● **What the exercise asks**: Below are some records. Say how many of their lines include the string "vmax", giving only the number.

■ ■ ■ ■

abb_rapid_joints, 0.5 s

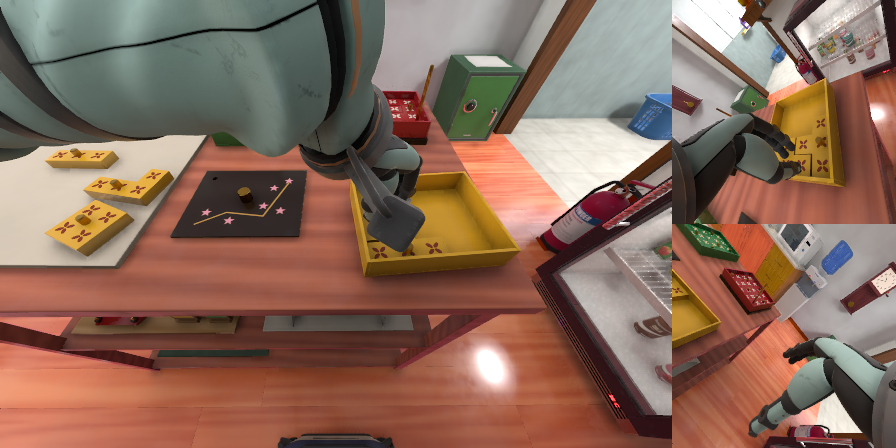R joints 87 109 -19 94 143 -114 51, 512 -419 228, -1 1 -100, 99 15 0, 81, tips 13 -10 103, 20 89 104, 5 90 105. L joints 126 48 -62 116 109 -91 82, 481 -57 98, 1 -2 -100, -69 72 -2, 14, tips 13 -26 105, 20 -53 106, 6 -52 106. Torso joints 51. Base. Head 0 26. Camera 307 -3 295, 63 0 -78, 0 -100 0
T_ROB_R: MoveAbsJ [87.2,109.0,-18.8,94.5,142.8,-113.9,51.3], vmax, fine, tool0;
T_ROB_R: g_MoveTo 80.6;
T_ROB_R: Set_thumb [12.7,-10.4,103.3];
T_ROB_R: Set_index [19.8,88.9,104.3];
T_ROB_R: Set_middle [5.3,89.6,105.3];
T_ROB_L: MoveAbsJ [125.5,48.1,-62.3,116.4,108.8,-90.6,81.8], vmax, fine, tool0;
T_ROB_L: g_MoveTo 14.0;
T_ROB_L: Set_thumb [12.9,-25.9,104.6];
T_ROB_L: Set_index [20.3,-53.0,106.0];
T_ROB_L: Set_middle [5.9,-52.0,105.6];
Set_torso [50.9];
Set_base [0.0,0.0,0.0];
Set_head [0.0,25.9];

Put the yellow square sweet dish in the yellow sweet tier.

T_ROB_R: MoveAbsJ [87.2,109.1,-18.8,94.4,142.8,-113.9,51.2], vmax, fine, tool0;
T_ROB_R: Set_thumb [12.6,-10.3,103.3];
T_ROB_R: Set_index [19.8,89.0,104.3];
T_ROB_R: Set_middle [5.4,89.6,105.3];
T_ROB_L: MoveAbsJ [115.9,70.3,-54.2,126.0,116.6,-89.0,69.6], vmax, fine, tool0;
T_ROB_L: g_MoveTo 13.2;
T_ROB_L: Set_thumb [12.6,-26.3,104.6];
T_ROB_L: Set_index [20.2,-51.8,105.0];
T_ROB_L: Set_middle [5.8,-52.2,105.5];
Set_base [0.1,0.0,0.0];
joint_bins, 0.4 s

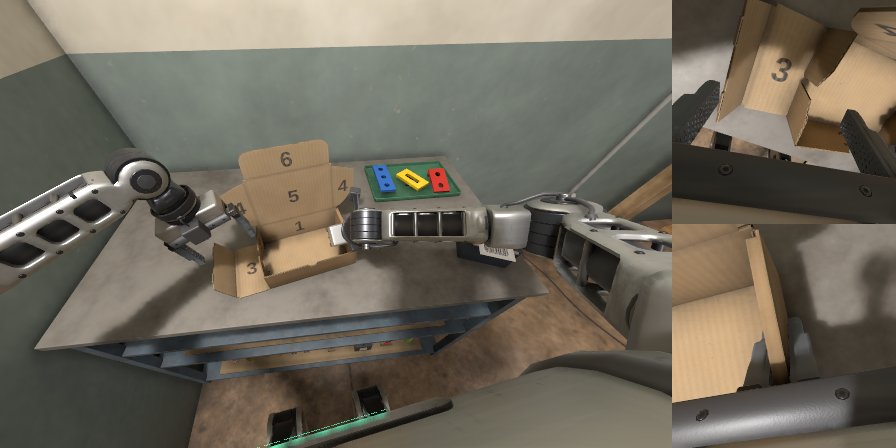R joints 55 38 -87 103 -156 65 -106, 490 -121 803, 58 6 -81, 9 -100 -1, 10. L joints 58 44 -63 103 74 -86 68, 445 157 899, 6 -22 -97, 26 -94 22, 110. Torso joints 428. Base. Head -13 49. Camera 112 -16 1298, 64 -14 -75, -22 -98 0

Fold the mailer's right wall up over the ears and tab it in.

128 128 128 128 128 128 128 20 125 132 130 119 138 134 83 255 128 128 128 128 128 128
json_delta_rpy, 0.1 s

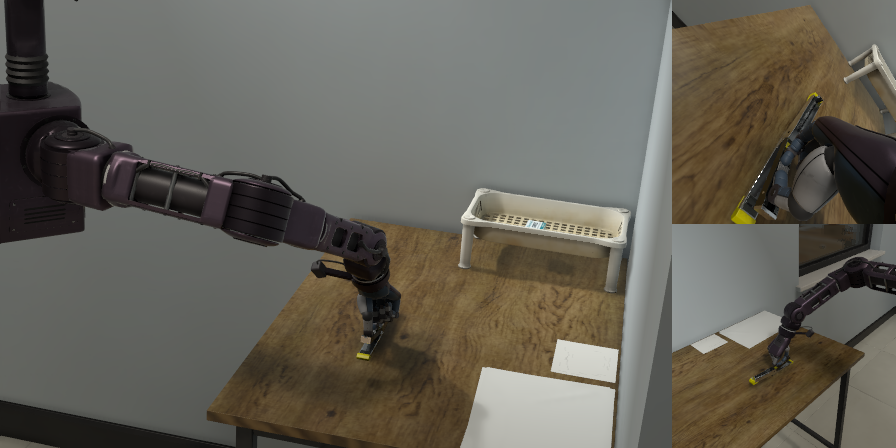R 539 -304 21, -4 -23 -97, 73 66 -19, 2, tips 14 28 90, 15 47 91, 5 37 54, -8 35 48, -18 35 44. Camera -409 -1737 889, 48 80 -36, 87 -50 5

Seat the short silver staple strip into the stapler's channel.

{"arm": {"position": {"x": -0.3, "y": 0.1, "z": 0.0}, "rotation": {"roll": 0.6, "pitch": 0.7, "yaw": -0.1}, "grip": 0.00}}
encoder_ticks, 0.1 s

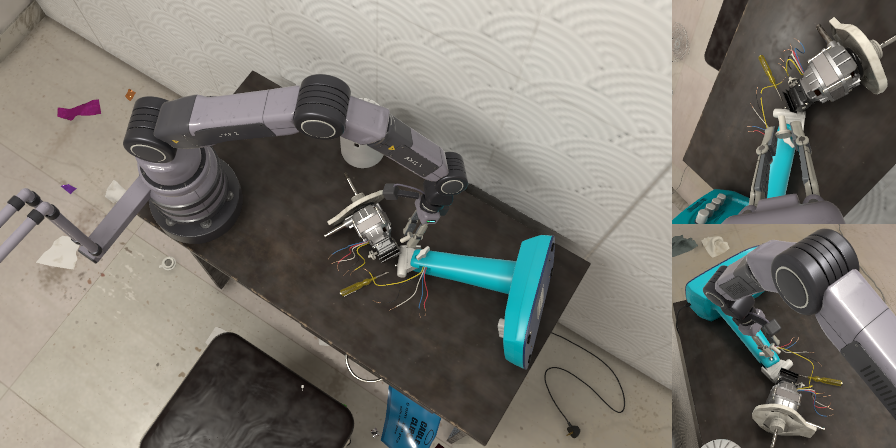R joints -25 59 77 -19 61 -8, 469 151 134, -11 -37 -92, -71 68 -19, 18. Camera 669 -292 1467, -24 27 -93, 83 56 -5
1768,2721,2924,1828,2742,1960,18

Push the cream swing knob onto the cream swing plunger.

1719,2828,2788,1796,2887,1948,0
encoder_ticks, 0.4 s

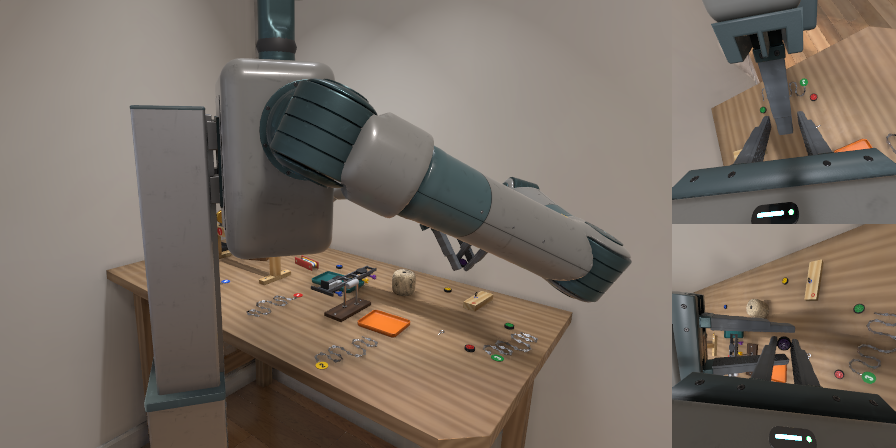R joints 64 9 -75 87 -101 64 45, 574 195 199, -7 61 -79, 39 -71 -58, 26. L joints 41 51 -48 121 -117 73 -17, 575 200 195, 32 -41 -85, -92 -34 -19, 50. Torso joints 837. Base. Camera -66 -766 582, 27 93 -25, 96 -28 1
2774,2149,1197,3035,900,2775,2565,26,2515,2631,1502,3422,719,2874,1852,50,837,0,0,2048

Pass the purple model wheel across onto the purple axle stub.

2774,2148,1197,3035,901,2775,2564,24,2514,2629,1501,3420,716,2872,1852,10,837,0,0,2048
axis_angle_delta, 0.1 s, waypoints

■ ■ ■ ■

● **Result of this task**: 4